For the first time ever, SpaceX has pressurized Starship Mk1’s building-sized propellant tanks, a critical test that culminated in the rocket prototype essentially taking its first ‘breaths’.
An anthropomorphization sometimes used to describe the venting launch vehicles often exhibit while during and after fueling, Starship Mk1’s so-called ‘breaths’ occurred around 5:59 pm CST (23:59 UTC). Those first vents came after roughly an hour or two spent performing several different pressurization cycles, observable due to the fact that Starship’s stainless steel tanks visibly smoothed out as pressure increased.
Due to the typical distances Starship is viewed from and the nature of the mirror-finished stainless steel SpaceX has chosen to build the next-generation launch vehicle out of, the exterior of Starship prototypes can produce a reflection that looks bumpy and disjointed. This has lead many a layperson to incorrectly assume that SpaceX’s Starship prototypes are thus shoddily built. In reality, viewed from afar, the tiniest hint of surface heterogeneity on a mirror can dramatically change what is reflected on its surface.
Even at the thinness of Starship Mk1’s liquid oxygen and methane tanks, stainless steel is still extremely strong, but pressurizing the vehicle’s tanks can clearly counteract a significant portion of the slight imperfections in their curvature.
Although it’s now clear that SpaceX did in fact perform some kind of pressurization test with Starship Mk1, it remains to be seen what exactly the nature of that testing was. First and foremost, SpaceX did establish significant roadblocks almost six hours before testing began, and company workers vacated the launch site several hours before visible Starship pressurization and venting. Fairly soon after that vent, workers returned to the pad and may or may not have been present during additional (but more subdued) venting activity.
Most importantly, November 18th’s testing featured a sum total of zero visible activity at SpaceX’s nearby flare stack, a mechanism used to burn waste methane gas to prevent dangerous buildups at worksites (or launch pads). This almost certainly means that methane (gaseous or liquid) played no role in pressurizing Starship Mk1’s propellant tanks.
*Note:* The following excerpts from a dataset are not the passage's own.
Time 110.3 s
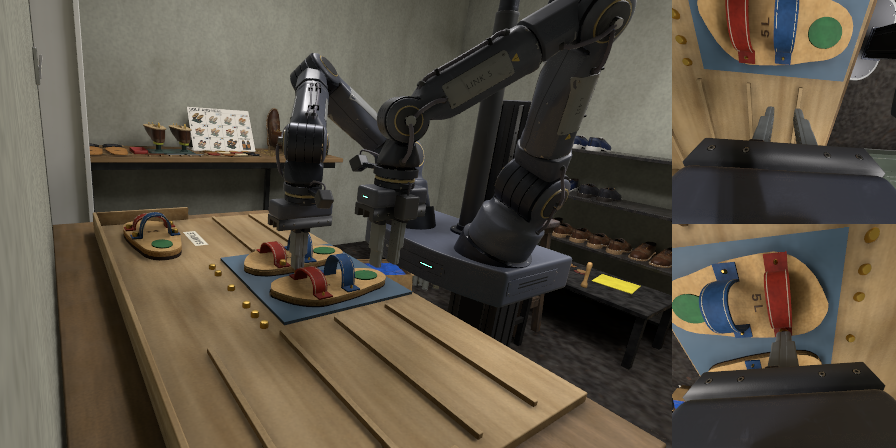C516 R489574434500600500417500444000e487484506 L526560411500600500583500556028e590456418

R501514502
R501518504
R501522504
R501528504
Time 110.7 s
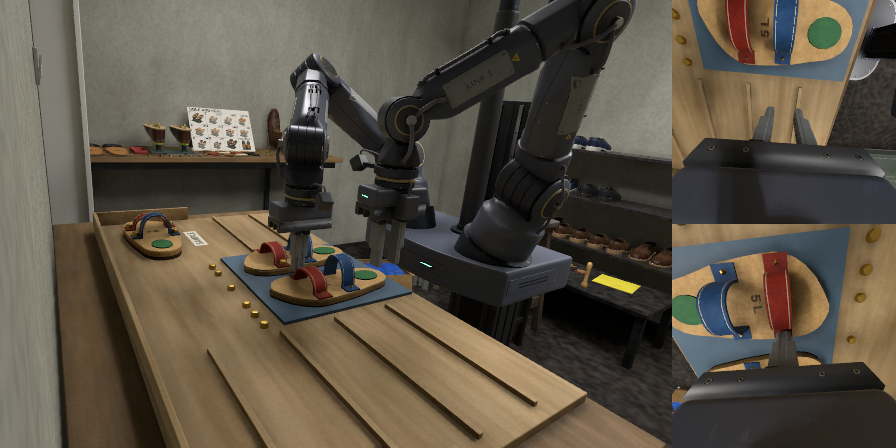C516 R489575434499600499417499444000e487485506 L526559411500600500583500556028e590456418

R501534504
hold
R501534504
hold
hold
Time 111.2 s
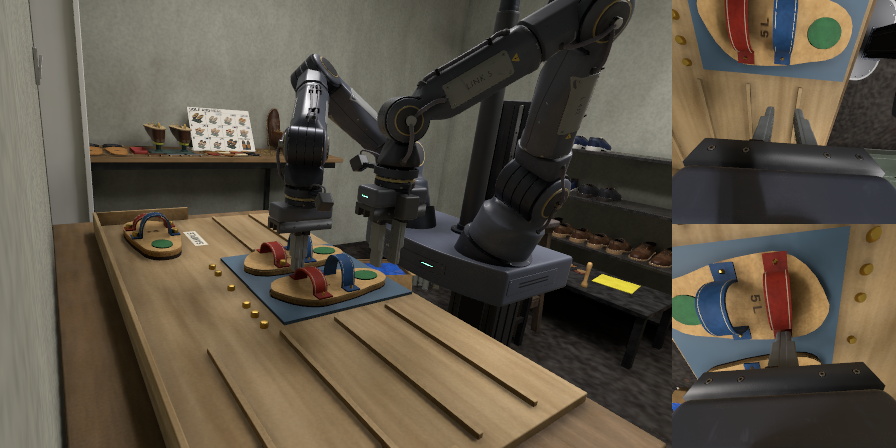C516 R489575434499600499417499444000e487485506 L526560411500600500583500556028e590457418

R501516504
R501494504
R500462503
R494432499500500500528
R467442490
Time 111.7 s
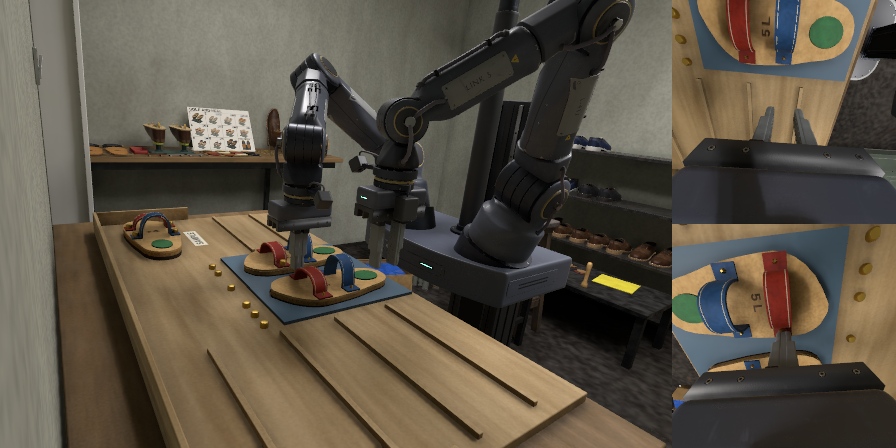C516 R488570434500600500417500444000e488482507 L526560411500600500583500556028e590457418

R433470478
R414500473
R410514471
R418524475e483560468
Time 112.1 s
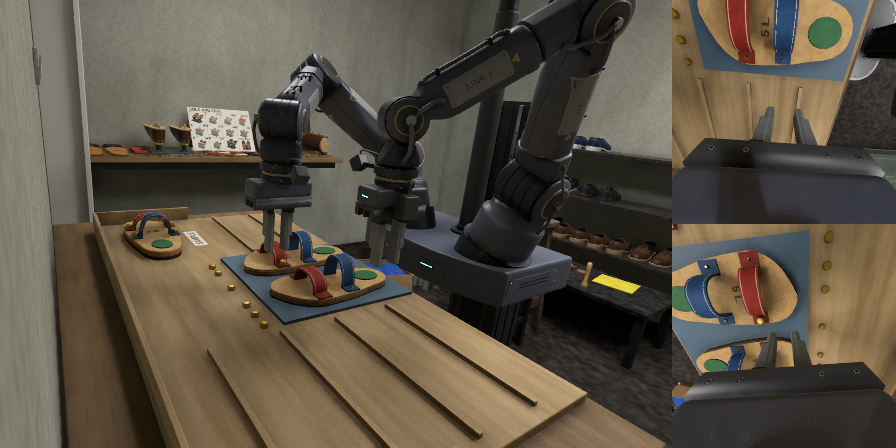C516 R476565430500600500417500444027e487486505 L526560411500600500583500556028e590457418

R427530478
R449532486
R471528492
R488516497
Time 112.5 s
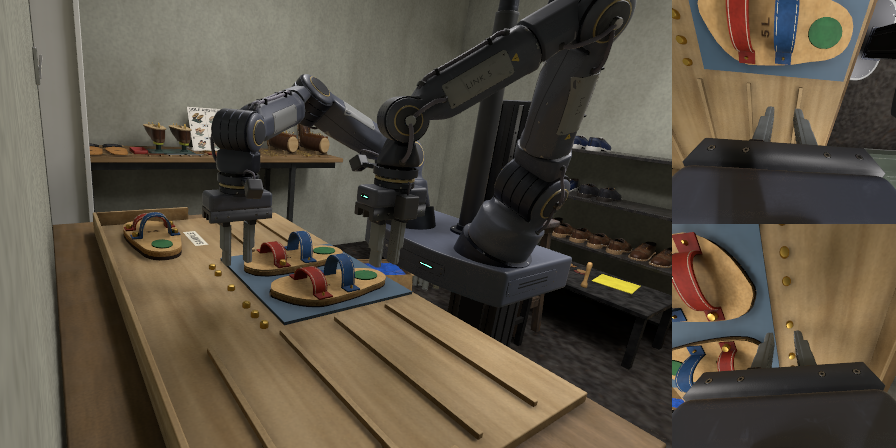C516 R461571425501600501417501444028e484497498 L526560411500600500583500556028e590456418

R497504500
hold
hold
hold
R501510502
Altogether, that likely means that Monday’s proof test was not a wet dress rehearsal (WDR), a term used to describe the process of testing a launch vehicle by fully fueling it and performing a countdown identical to a real launch – but without engine ignition or liftoff. Instead, SpaceX likely began the day’s testing by pressurizing Starship several times with a neutral gas like nitrogen or helium, while gaseous oxygen is also a possibility but is significantly less likely. Simply by using pressure sensors on Starship and knowing the volume of gas that is being loaded, SpaceX could likely determine whether the prototype has any leaks.
The major vent around 6 pm local time could have simply been Starship venting that pressurant gas, which would explain why there was just a single large, observable vent. When dealing with cryogenic liquid propellant, those supercool liquids gradually heat up, causing a portion to boil and turn into gas, gas that launch vehicles then vent intermittently to prevent overpressure events (i.e. explosions). Starship Mk1 only visibly vented once, although there may have also been some additional venting even after technicians returned to the launch site (another sign that the pressurant was neither toxic or combustible).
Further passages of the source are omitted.